5

The Gravel Ford Inn on the Stroma River was eighteen miles, two days' drive for a flock of sheep, from the outskirts of Carcosa. In the common room Garric's body slept with a score of other men: Benlo's guards, wagoners bringing produce into the city, boys going to seek their fortune.

There was always traffic this close to the capital. The innkeeper had an income that Reise would have envied, though Reise would never have allowed rushes so filthy to lie on the floor of his inn.

Garric's dream self watched King Carus climb the escarpment of Ladera Castle on a bright spring day. Fifty men followed him, using the fingers and toes of three limbs to grip while the other limb rose to a new hold as slowly as a snake stalks a field mouse.

"We couldn't wear armor, not even helmets," Carus said. He and dream Garric leaned on a rail, but the structure to which the railing was attached blurred at the edges of vision. The landscape, the castle, and the forlorn hope creeping up its walls were in a different time and place. "If anybody'd looked down from the walls, they could have wiped us out by dropping handfuls of gravel off the battlements."

He laughed with rollicking joy. "I was only a few years older than you then, lad," he said. "Just ascended to the throne and too young to know what the risks were. But I was right: it had to be done or the kingdom would have crumbled right then instead of in twenty years, after we sailed for Yole. . . ."

The king's voice sobered as he continued speaking, not into sadness but with a kind of steely anger. If anything his tone grew lighter, flexing like a bowstaff coming to full nock.

In the sea below Ladera Port and the castle at its western end was a fleet of over a hundred war galleys, bow-on to the shore. Their oars moved sluggishly, just enough to hold station against the ebbing tide. Bronze rams dipped and lifted with the swell. Troops were winding back the arms of the catapults on the vessels' foredecks.

"Because of the weight?" dream Garric asked. He'd climbed the fangs of rock off the shore north of Barca's Hamlet every nesting season since he was twelve, coming down with a basket of green, tangy guillemot eggs in his teeth. It made his fingertips ache to watch the climbing soldiers. At least they didn't have salt spray drenching them as their friends waited below at the oars of a small boat.

"Because of the noise," Carus said, his voice soft and cheerful once more. "One clink of steel on stone and Count Rint of Ladera would have been King of the Isles—at least until one of fifty more usurpers cut him down."

Men stood on the castle's battlements, even here on the south side, but all the guards were looking toward the sea and the threatening fleet. Carus, his dark hair restrained by a golden fillet, wore his long sword in a sheath strapped to his back where it was out of the way until needed.
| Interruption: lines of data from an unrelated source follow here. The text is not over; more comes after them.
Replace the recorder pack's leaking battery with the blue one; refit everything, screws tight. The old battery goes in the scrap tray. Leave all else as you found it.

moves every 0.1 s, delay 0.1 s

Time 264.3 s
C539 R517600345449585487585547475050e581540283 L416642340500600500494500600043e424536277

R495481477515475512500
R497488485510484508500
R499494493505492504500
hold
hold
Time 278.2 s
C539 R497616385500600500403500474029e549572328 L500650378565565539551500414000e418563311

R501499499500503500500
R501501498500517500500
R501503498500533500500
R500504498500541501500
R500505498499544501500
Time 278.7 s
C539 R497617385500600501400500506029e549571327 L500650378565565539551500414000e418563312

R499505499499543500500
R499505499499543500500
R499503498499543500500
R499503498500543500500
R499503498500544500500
A catapult fired from the castle wall, the arms slapping loudly against their stops as the head-sized missile sailed toward the ships in a flat arc. The stone splashed into the sea among the oarblades of the quinquireme whose gilded prow marked her as the royal flagship. Iridescent water spouted higher than the mast of a ship under sail.
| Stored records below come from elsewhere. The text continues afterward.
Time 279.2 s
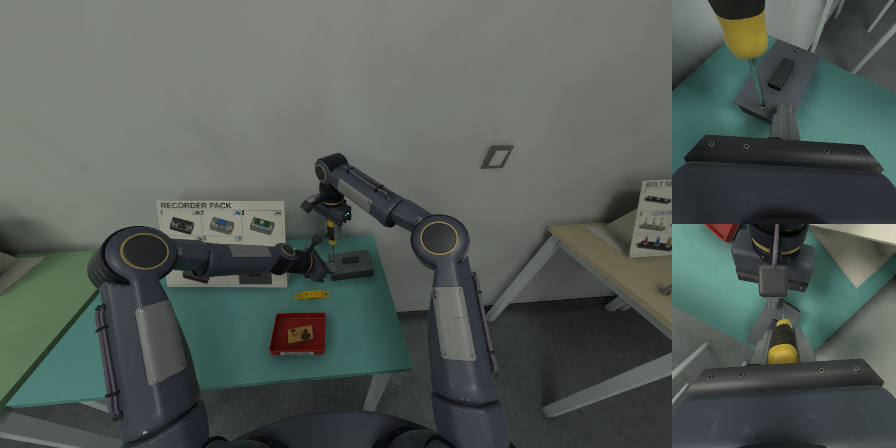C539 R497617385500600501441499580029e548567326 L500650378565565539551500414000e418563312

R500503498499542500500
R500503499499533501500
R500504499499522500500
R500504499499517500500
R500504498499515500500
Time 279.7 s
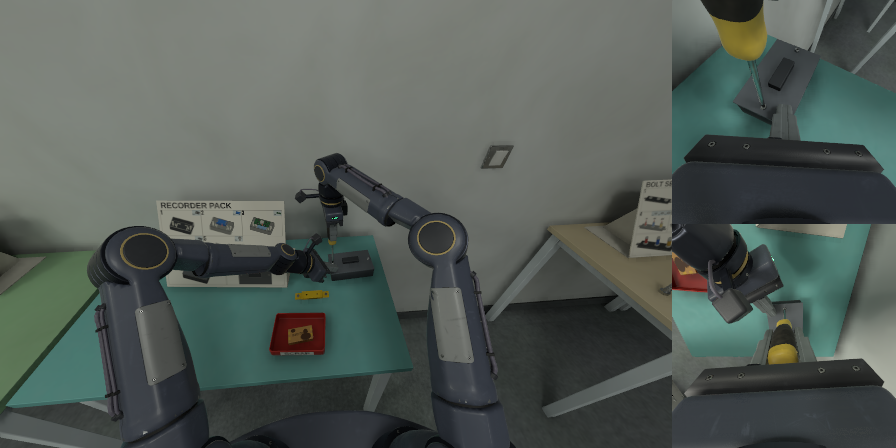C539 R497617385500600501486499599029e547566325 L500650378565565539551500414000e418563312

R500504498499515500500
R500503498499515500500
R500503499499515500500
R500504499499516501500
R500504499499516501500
"Wouldn't it have been safer to attack at night?" Garric asked. The figure of the young king was only a few feet below the lip of a tower on which a pair of Laderan guards craned their necks to see the fleet over the castle's opposite walls.
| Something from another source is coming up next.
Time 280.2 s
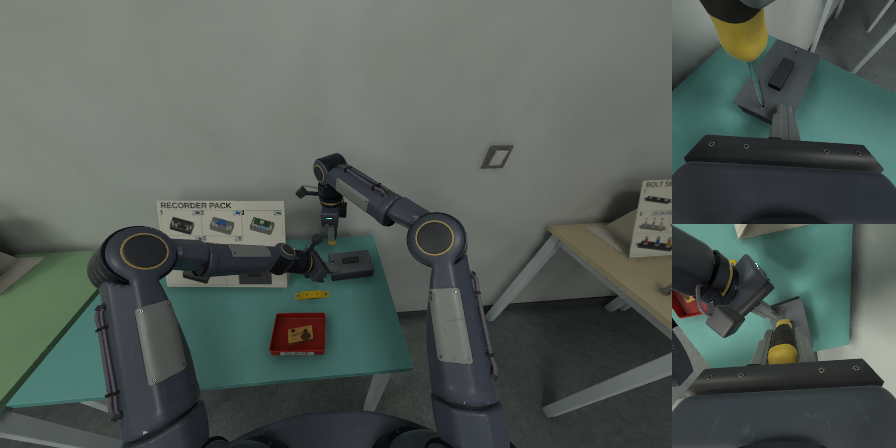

The older Carus shook his head. "It had to be by daylight so that they'd be watching the ships," he said. "They never dreamed that I'd landed the night before with fifty men and crept to the scrub at the back of the castle in the dark."

The young king came over the battlements in a twisting leap that an acrobat would have envied. The guards turned. The long sword was in Carus' hand, striking right and left like twin strokes of lightning. More men swarmed onto the walls, overwhelming the handful of guards on this less-threatened sector before they could even give the alarm.

"And with your help, lad," Carus said again in a voice like sun quivering on a sword edge, "I'll settle things yet with the Duke of Yole."

"Sir, he's dead," the dream Garric protested. "Dead a thousand years!"

Carus shook his head, his eyes on troops running to complete the capture of Ladera Castle. Defenders were already leaving the walls, throwing away weapons and their armor to surrender as unarmed civilians.

"All times are one time, lad," he said. "Later is as good as sooner."

The troops were shouting as they flooded into the castle. The shouts grew louder.

"Attack! Attack!" a man cried.

Someone stumbled over Garric sleeping in the darkness. He lurched to his feet in the Gravel Ford Inn, fully awake but still blinking with the bright dream daylight of a moment before.

"Attack!" the man outside warned. It was Cashel shouting.

Garric groped for the weapons lying beside his bed of woven straw. The bow would be useless at night. He grasped the hilt of the sword the drover had given him and ran for the door along with Benlo's guards.

As Garric's hands started to draw the sword, he felt the laughing form of King Carus merge with him.